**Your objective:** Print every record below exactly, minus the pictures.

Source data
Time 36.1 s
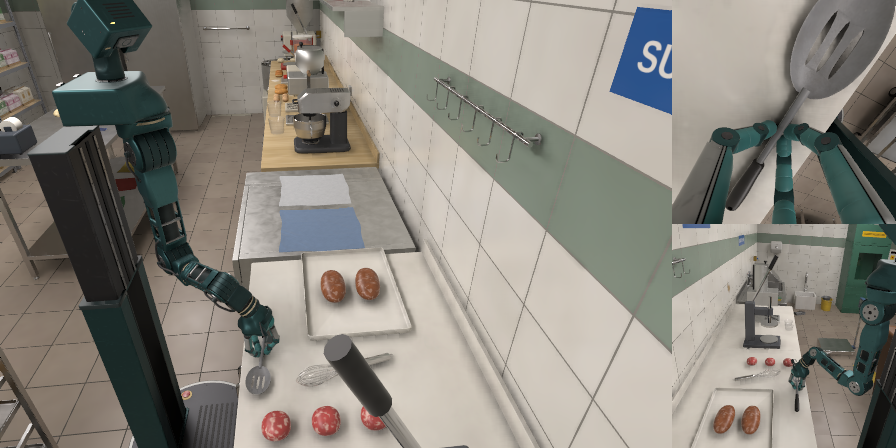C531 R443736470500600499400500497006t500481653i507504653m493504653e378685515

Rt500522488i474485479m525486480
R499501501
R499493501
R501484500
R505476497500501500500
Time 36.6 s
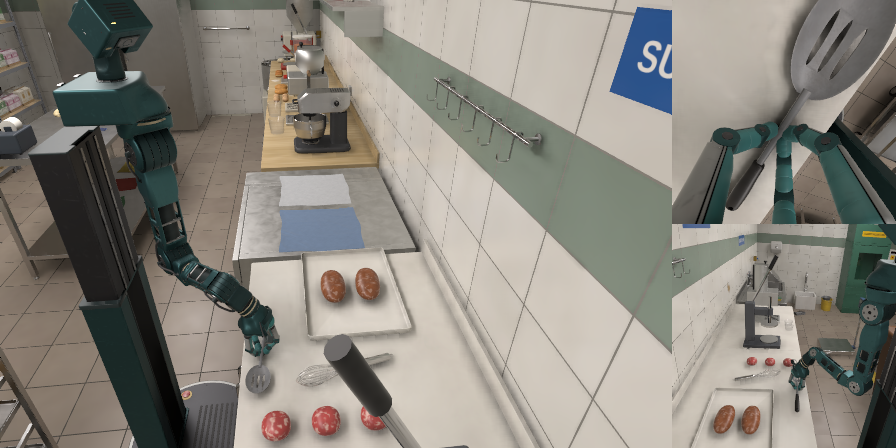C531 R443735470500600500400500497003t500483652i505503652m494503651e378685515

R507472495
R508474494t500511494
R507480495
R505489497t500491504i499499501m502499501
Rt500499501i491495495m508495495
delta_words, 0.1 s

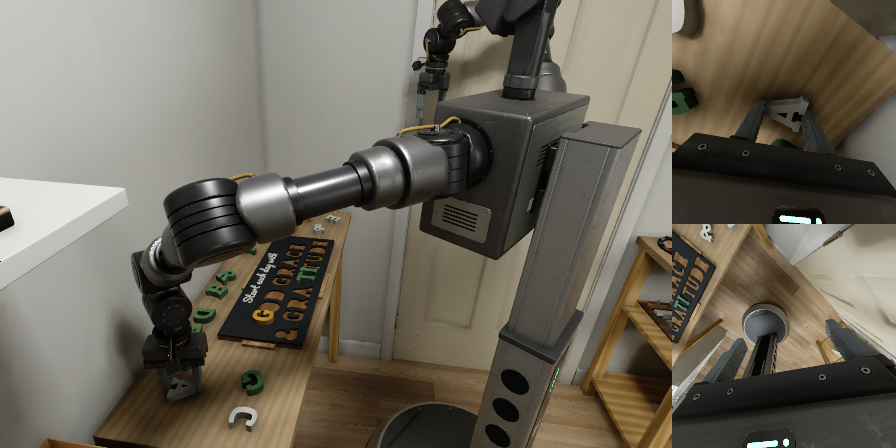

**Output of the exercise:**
Time 36.1 s
C531 R443736470500600499400500497006t500481653i507504653m493504653e378685515

Rt500522488i474485479m525486480
R499501501
R499493501
R501484500
R505476497500501500500
Time 36.6 s
C531 R443735470500600500400500497003t500483652i505503652m494503651e378685515

R507472495
R508474494t500511494
R507480495
R505489497t500491504i499499501m502499501
Rt500499501i491495495m508495495
delta_words, 0.1 s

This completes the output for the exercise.